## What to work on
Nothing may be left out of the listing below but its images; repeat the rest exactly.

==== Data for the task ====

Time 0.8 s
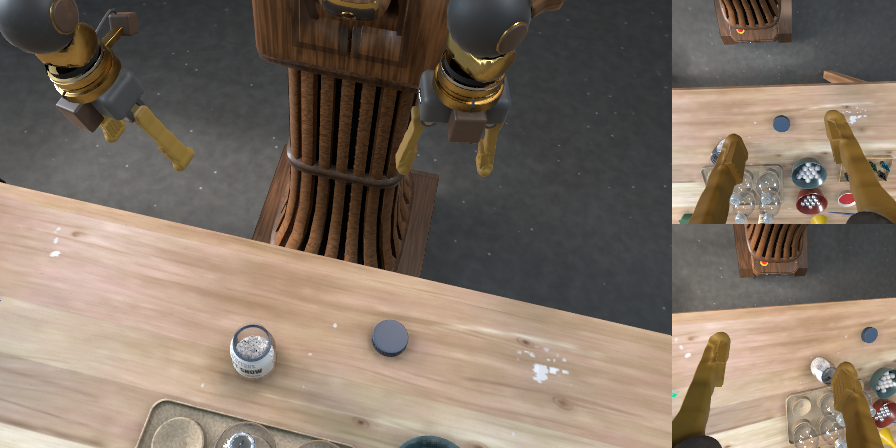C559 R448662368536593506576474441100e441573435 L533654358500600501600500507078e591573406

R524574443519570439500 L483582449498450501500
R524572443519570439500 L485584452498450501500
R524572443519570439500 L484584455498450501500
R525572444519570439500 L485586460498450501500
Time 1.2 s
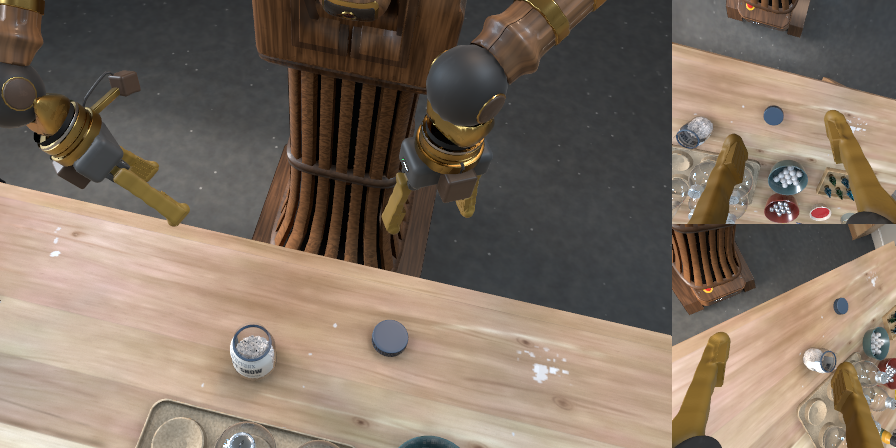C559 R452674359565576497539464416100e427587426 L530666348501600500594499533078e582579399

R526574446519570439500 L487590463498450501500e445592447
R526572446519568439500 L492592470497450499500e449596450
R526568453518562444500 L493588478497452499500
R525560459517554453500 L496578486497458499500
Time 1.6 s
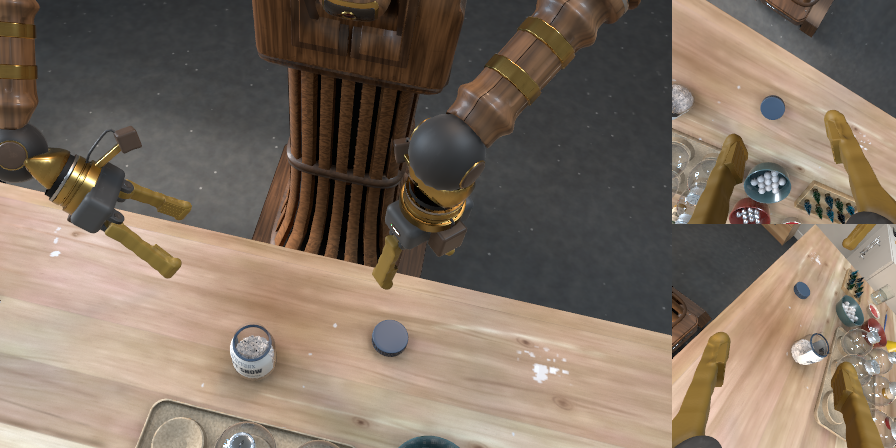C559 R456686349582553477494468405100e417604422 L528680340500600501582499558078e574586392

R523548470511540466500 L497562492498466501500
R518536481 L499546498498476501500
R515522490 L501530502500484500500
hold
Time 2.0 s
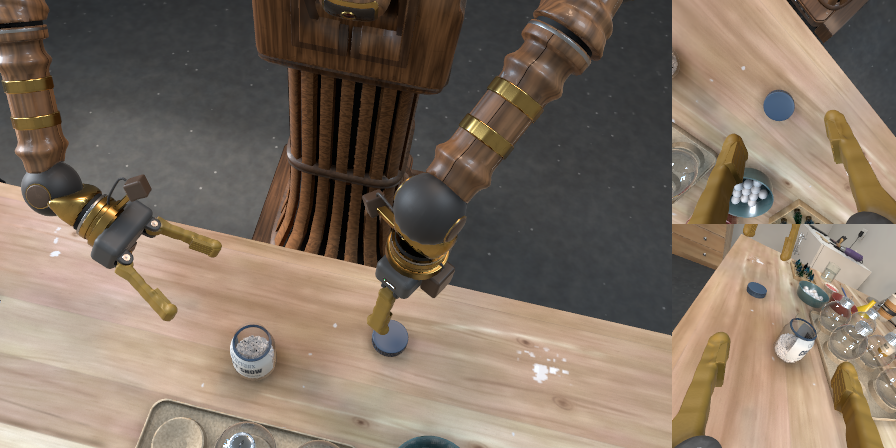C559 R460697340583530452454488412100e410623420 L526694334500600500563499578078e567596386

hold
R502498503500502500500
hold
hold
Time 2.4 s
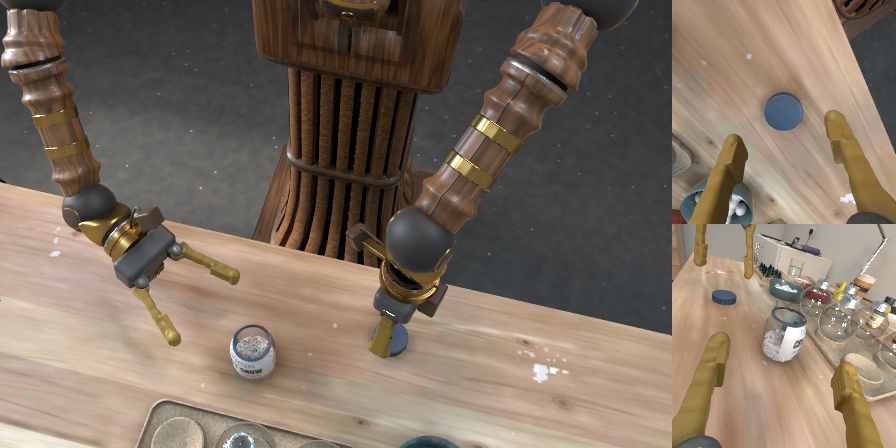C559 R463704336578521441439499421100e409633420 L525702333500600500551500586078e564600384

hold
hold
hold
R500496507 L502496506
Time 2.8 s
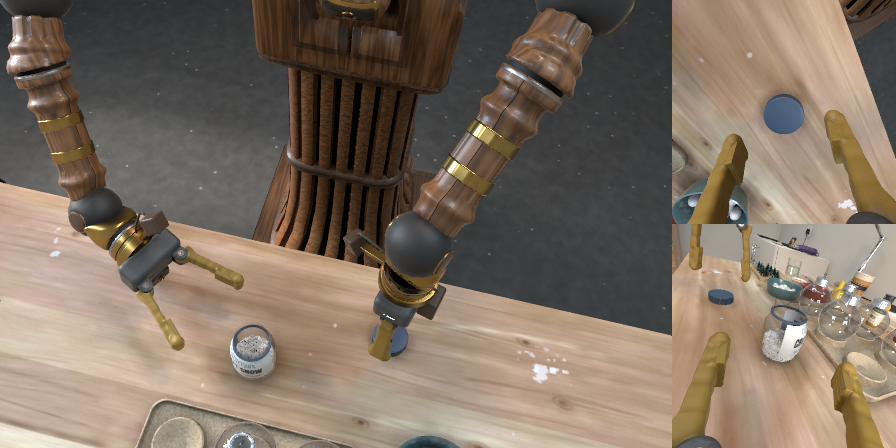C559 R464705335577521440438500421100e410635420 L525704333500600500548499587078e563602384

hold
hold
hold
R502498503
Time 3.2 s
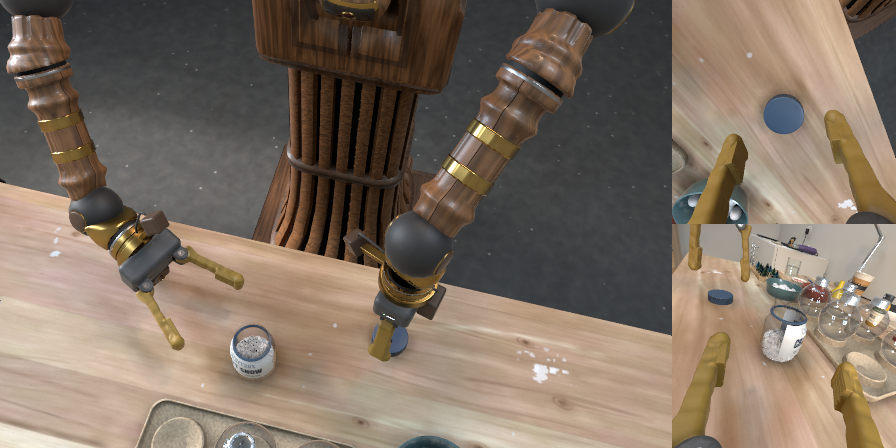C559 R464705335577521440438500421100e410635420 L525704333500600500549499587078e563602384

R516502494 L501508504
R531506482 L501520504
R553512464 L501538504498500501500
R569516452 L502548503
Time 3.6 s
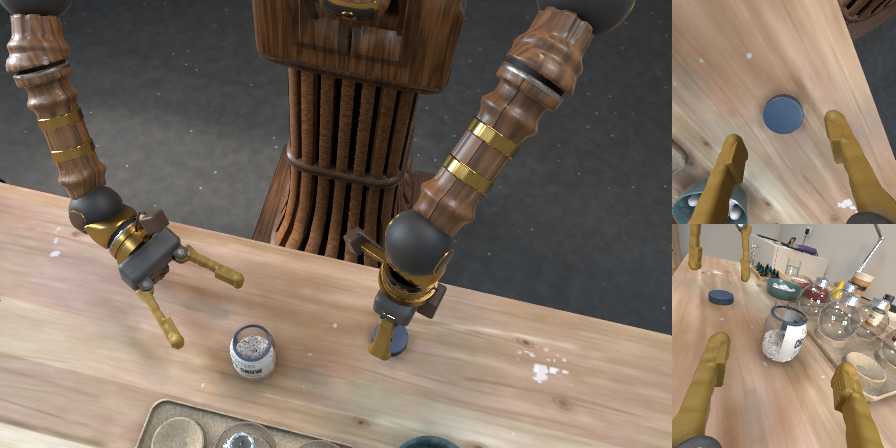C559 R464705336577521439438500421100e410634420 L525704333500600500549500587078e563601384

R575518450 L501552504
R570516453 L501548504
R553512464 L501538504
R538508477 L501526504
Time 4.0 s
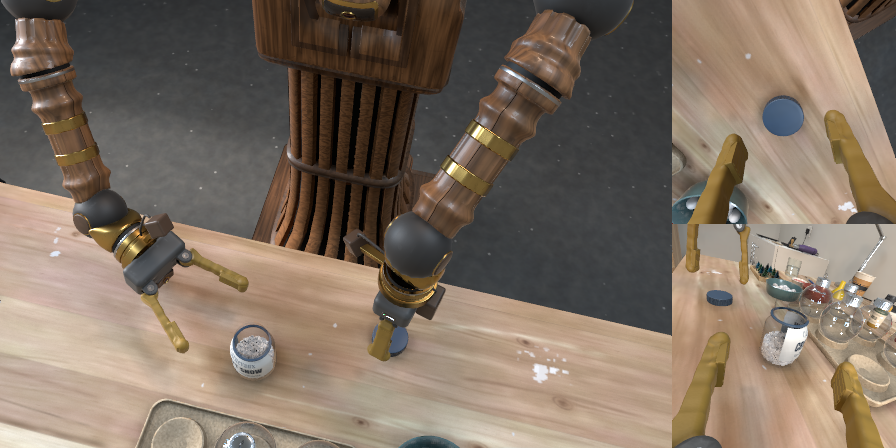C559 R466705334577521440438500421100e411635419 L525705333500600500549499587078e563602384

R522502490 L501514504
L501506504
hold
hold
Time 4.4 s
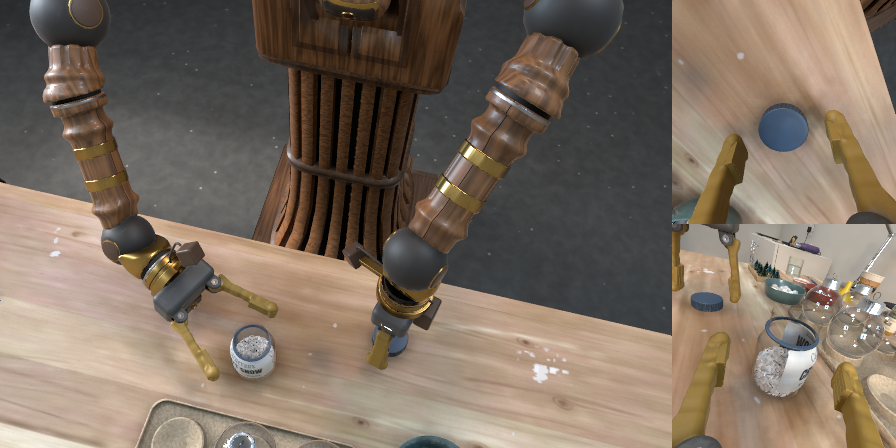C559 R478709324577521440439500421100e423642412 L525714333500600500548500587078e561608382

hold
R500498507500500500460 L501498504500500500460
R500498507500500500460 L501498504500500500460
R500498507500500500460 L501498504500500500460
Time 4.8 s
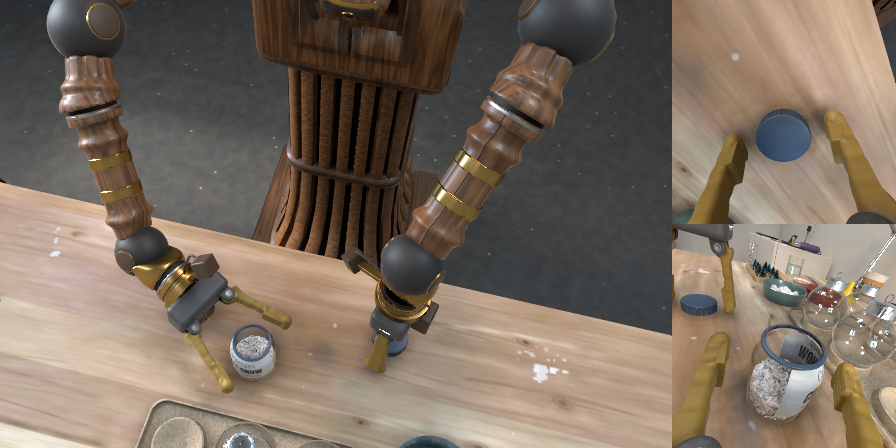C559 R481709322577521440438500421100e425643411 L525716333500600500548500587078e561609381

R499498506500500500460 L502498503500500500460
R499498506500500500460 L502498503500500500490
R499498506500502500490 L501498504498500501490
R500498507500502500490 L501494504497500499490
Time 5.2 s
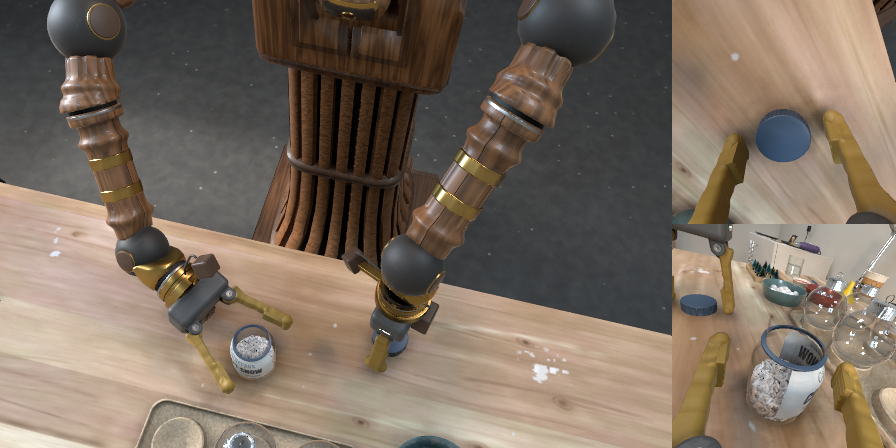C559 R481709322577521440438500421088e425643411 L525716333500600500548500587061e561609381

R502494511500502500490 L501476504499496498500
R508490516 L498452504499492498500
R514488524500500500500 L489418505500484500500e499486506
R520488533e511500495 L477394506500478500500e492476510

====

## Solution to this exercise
Time 0.8 s
C559 R448662368536593506576474441100e441573435 L533654358500600501600500507078e591573406

R524574443519570439500 L483582449498450501500
R524572443519570439500 L485584452498450501500
R524572443519570439500 L484584455498450501500
R525572444519570439500 L485586460498450501500
Time 1.2 s
C559 R452674359565576497539464416100e427587426 L530666348501600500594499533078e582579399

R526574446519570439500 L487590463498450501500e445592447
R526572446519568439500 L492592470497450499500e449596450
R526568453518562444500 L493588478497452499500
R525560459517554453500 L496578486497458499500
Time 1.6 s
C559 R456686349582553477494468405100e417604422 L528680340500600501582499558078e574586392

R523548470511540466500 L497562492498466501500
R518536481 L499546498498476501500
R515522490 L501530502500484500500
hold
Time 2.0 s
C559 R460697340583530452454488412100e410623420 L526694334500600500563499578078e567596386

hold
R502498503500502500500
hold
hold
Time 2.4 s
C559 R463704336578521441439499421100e409633420 L525702333500600500551500586078e564600384

hold
hold
hold
R500496507 L502496506
Time 2.8 s
C559 R464705335577521440438500421100e410635420 L525704333500600500548499587078e563602384

hold
hold
hold
R502498503
Time 3.2 s
C559 R464705335577521440438500421100e410635420 L525704333500600500549499587078e563602384

R516502494 L501508504
R531506482 L501520504
R553512464 L501538504498500501500
R569516452 L502548503
Time 3.6 s
C559 R464705336577521439438500421100e410634420 L525704333500600500549500587078e563601384

R575518450 L501552504
R570516453 L501548504
R553512464 L501538504
R538508477 L501526504
Time 4.0 s
C559 R466705334577521440438500421100e411635419 L525705333500600500549499587078e563602384

R522502490 L501514504
L501506504
hold
hold
Time 4.4 s
C559 R478709324577521440439500421100e423642412 L525714333500600500548500587078e561608382

hold
R500498507500500500460 L501498504500500500460
R500498507500500500460 L501498504500500500460
R500498507500500500460 L501498504500500500460
Time 4.8 s
C559 R481709322577521440438500421100e425643411 L525716333500600500548500587078e561609381

R499498506500500500460 L502498503500500500460
R499498506500500500460 L502498503500500500490
R499498506500502500490 L501498504498500501490
R500498507500502500490 L501494504497500499490
Time 5.2 s
C559 R481709322577521440438500421088e425643411 L525716333500600500548500587061e561609381

R502494511500502500490 L501476504499496498500
R508490516 L498452504499492498500
R514488524500500500500 L489418505500484500500e499486506
R520488533e511500495 L477394506500478500500e492476510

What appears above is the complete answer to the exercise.